From e1e8b6897b2e2610c45eb53fe44e1e07c3c39e82 Mon Sep 17 00:00:00 2001
From: Will Sewell <me@willsewell.name>
Date: Fri, 21 Nov 2014 23:16:12 +0000
Subject: [PATCH 08/11] [vk.com] Updated the extract_videos_from_page function
 with a much simpler 1-liner.

---
 youtube_dl/extractor/vk.py | 12 +++---------
 1 file changed, 3 insertions(+), 9 deletions(-)

diff --git a/youtube_dl/extractor/vk.py b/youtube_dl/extractor/vk.py
index 7136a0cb2..e8d7cdeae 100644
--- a/youtube_dl/extractor/vk.py
+++ b/youtube_dl/extractor/vk.py
@@ -11,7 +11,8 @@ from ..utils import (
     compat_urllib_parse,
     compat_str,
     unescapeHTML,
-    unified_strdate)
+    unified_strdate,
+    orderedSet)
 
 
 class VKIE(InfoExtractor):
@@ -216,13 +217,6 @@ class VKUserVideosIE(InfoExtractor):
         'playlist_mincount': 4,
     }
 
-    def extract_videos_from_page(self, page):
-        ids_in_page = []
-        for mobj in re.finditer(r'href="/video([0-9_]+)"', page):
-            if mobj.group(1) not in ids_in_page:
-                ids_in_page.append(mobj.group(1))
-        return ids_in_page
-
     def _real_extract(self, url):
         # Extract page id
         mobj = re.match(self._VALID_URL, url)
@@ -232,7 +226,7 @@ class VKUserVideosIE(InfoExtractor):
         # Download page and get video ids
         page_id = mobj.group(1)
         page = self._download_webpage(url, page_id)
-        video_ids = self.extract_videos_from_page(page)
+        video_ids = orderedSet(m.group(1) for m in re.finditer(r'href="/video([0-9_]+)"', page))
 
         self._downloader.to_screen('[vk] User videos %s: Found %i videos' % (page_id, len(video_ids)))
 

From 021a0db8f787521757919fde5a2303205312abff Mon Sep 17 00:00:00 2001
From: Will Sewell <me@willsewell.name>
Date: Fri, 21 Nov 2014 23:21:03 +0000
Subject: [PATCH 09/11] [vk.com] Simplified the page_id acquisition by using
 the id matched in the URL earlier on.

---
 youtube_dl/extractor/vk.py | 8 +-------
 1 file changed, 1 insertion(+), 7 deletions(-)
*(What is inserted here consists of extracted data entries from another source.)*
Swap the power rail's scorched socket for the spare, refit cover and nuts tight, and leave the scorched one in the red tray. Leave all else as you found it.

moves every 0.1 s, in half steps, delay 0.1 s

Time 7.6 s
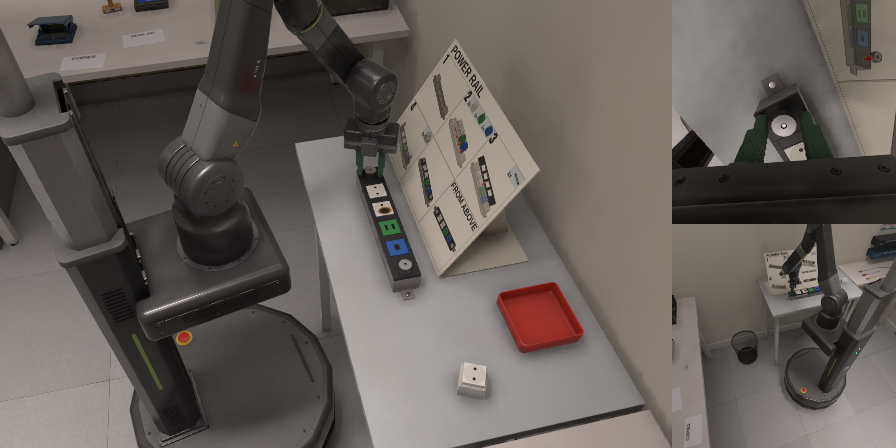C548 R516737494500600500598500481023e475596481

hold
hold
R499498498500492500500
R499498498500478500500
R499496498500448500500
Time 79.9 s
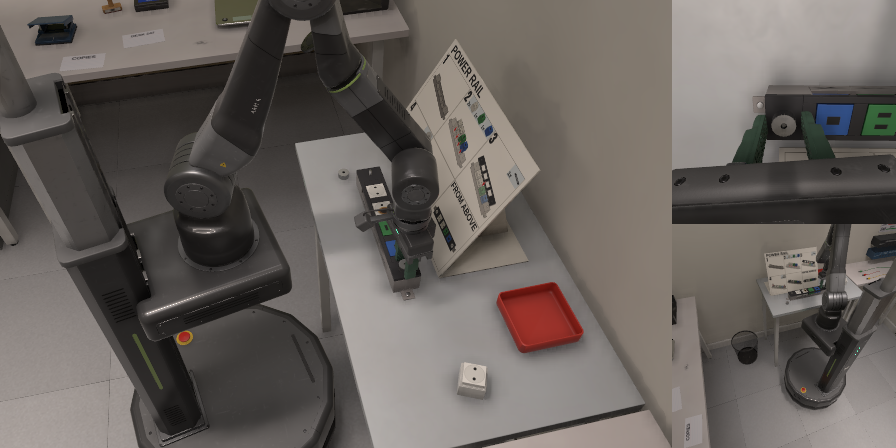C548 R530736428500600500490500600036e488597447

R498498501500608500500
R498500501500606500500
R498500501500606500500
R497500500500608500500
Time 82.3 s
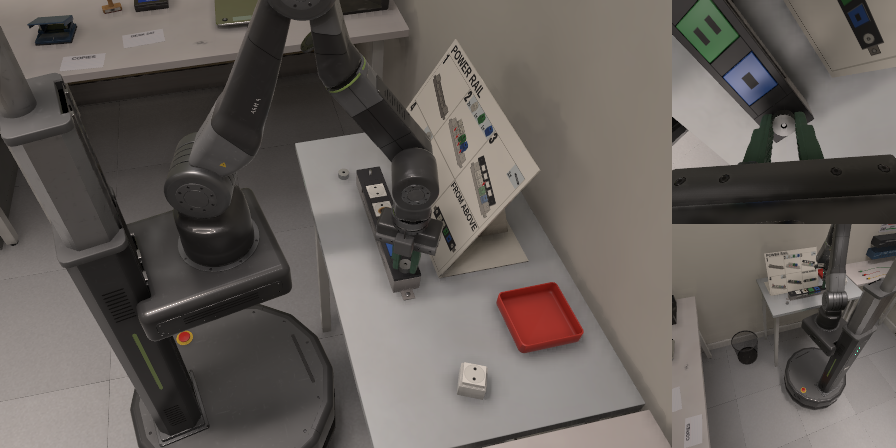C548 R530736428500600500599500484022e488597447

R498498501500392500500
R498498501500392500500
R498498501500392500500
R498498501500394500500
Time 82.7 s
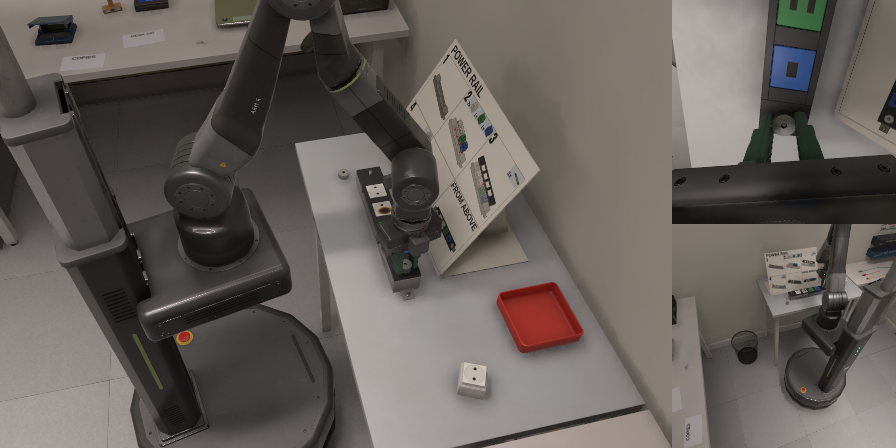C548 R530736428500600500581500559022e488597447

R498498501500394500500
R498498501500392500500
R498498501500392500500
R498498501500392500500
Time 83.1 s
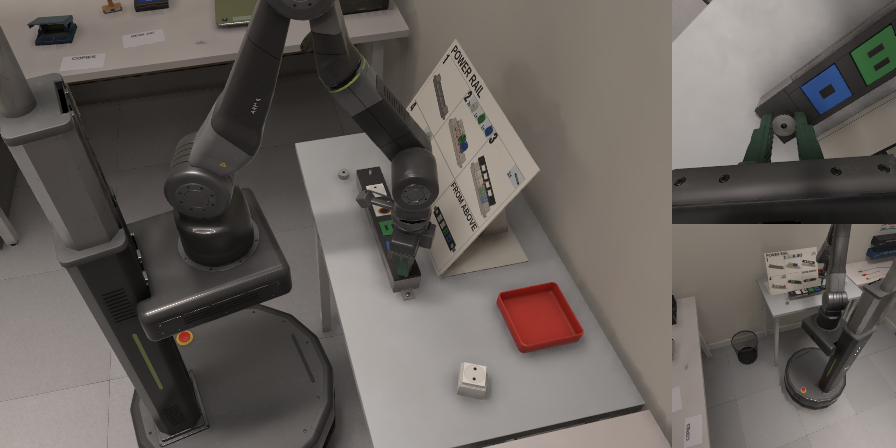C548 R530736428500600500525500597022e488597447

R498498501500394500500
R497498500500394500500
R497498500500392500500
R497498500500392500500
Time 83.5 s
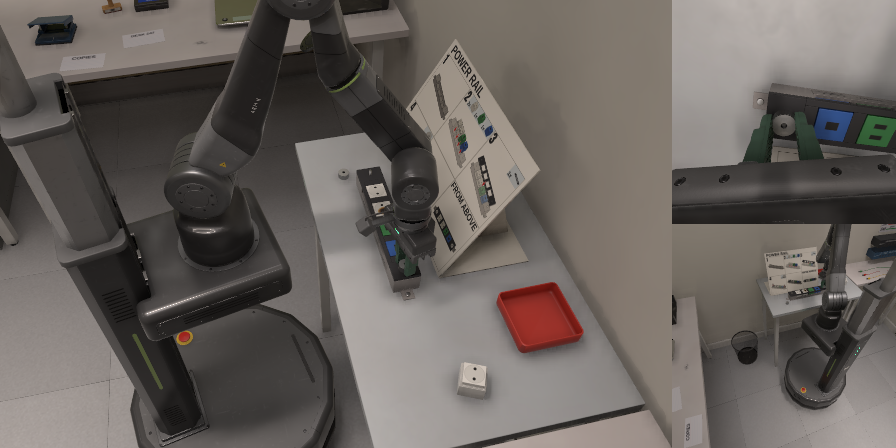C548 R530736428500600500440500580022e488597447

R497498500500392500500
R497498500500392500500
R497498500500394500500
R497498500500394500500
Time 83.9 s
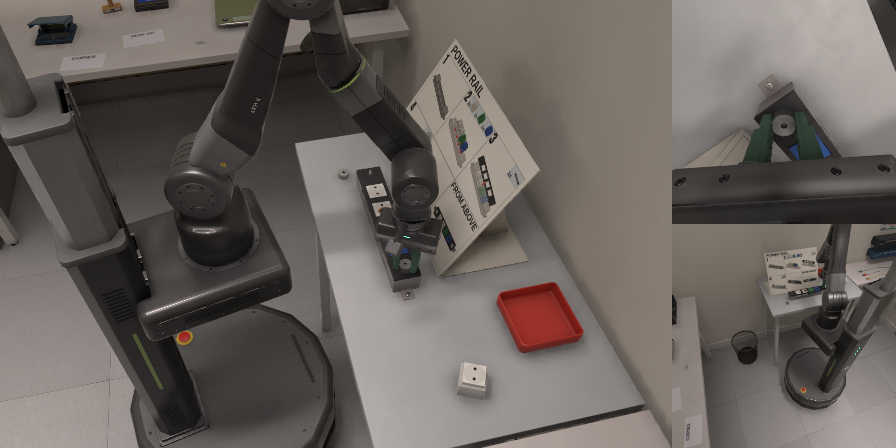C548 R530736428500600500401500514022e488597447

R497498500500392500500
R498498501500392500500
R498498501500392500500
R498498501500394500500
diff --git a/youtube_dl/extractor/vk.py b/youtube_dl/extractor/vk.py
index e8d7cdeae..b4e261fad 100644
--- a/youtube_dl/extractor/vk.py
+++ b/youtube_dl/extractor/vk.py
@@ -218,13 +218,7 @@ class VKUserVideosIE(InfoExtractor):
     }
 
     def _real_extract(self, url):
-        # Extract page id
-        mobj = re.match(self._VALID_URL, url)
-        if mobj is None:
-            raise ExtractorError('Invalid URL: %s' % url)
-
-        # Download page and get video ids
-        page_id = mobj.group(1)
+        page_id = self._match_id(url)
         page = self._download_webpage(url, page_id)
         video_ids = orderedSet(m.group(1) for m in re.finditer(r'href="/video([0-9_]+)"', page))
 

From b9272e8f8f785fee4d77258bdb1cf1d85f947ecf Mon Sep 17 00:00:00 2001
From: Will Sewell <me@willsewell.name>
Date: Fri, 21 Nov 2014 23:22:52 +0000
Subject: [PATCH 10/11] [vk.com] Removed redundant log message -- this
 information is already being logged.

---
 youtube_dl/extractor/vk.py | 3 ---
 1 file changed, 3 deletions(-)

diff --git a/youtube_dl/extractor/vk.py b/youtube_dl/extractor/vk.py
index b4e261fad..248b7d54d 100644
--- a/youtube_dl/extractor/vk.py
+++ b/youtube_dl/extractor/vk.py
@@ -221,9 +221,6 @@ class VKUserVideosIE(InfoExtractor):
         page_id = self._match_id(url)
         page = self._download_webpage(url, page_id)
         video_ids = orderedSet(m.group(1) for m in re.finditer(r'href="/video([0-9_]+)"', page))
-
-        self._downloader.to_screen('[vk] User videos %s: Found %i videos' % (page_id, len(video_ids)))
-
         url_entries = [self.url_result('http://vk.com/video' + video_id, 'VK', video_id=video_id)
                        for video_id in video_ids]
         return self.playlist_result(url_entries, page_id)
\ No newline at end of file

From 9262867e86cb415ed1994f9f956536eba39fc457 Mon Sep 17 00:00:00 2001
From: Will Sewell <me@willsewell.name>
Date: Fri, 21 Nov 2014 23:25:05 +0000
Subject: [PATCH 11/11] [vk.com] Added newline at the end of the file.

---
 youtube_dl/extractor/vk.py | 2 +-
 1 file changed, 1 insertion(+), 1 deletion(-)

diff --git a/youtube_dl/extractor/vk.py b/youtube_dl/extractor/vk.py
index 248b7d54d..daf615af9 100644
--- a/youtube_dl/extractor/vk.py
+++ b/youtube_dl/extractor/vk.py
@@ -223,4 +223,4 @@ class VKUserVideosIE(InfoExtractor):
         video_ids = orderedSet(m.group(1) for m in re.finditer(r'href="/video([0-9_]+)"', page))
         url_entries = [self.url_result('http://vk.com/video' + video_id, 'VK', video_id=video_id)
                        for video_id in video_ids]
-        return self.playlist_result(url_entries, page_id)
\ No newline at end of file
+        return self.playlist_result(url_entries, page_id)